Worried he’d scratch me if I tried, I said, ‘I’m good, thanks.’ I scraped my chair back, banging my knees on the table as I stood up and squeezed out of the tiny space. ‘I’ll go and give my friend a ring now, and I’ll let you know.’
‘Sooner rather than later,’ grumped Barry.
‘Whenever you’re ready,’ Sheelagh qualified.
‘Lovely to meet you, Lily.’ Marnie gave a little wave as I backed into the hall and grabbed my coat.
‘Don’t forget to pop my basket back, dear, I’m in all day tomorrow,’ Doris called, but the last word belonged to Jill Edwards.
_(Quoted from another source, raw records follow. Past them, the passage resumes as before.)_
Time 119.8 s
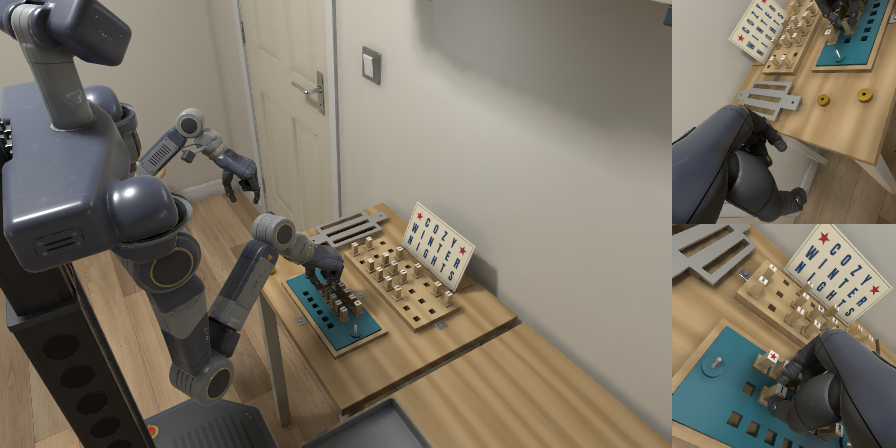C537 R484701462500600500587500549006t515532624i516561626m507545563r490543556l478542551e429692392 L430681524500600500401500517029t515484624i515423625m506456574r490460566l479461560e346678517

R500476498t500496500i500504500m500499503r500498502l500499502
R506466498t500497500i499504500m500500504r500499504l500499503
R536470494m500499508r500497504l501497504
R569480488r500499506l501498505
‘Let me know if you change your mind about an interview.’
* * *
‘I don’t think we’ve anyone available,’ said Erin, five minutes later, as I drew the curtains in the cottage and switched on a couple of lamps. The air felt chilly after the hothouse atmosphere at the Lamberts’, and I crossed the living room and turned the heating up. ‘Most of them are working, or going away for Christmas.’
‘It’ll only take a few hours to turn on some Christmas tree lights and judge a few houses,’ I said. ‘Half a day, tops.’
‘These things are usually booked ages in advance.’ On the other end of the phone, Erin sounded distracted, and I remembered that business wasn’t too good since a colleague had opened her own agency, taking their best clients with her. ‘And, with respect, Shipley’s the arse end of nowhere.’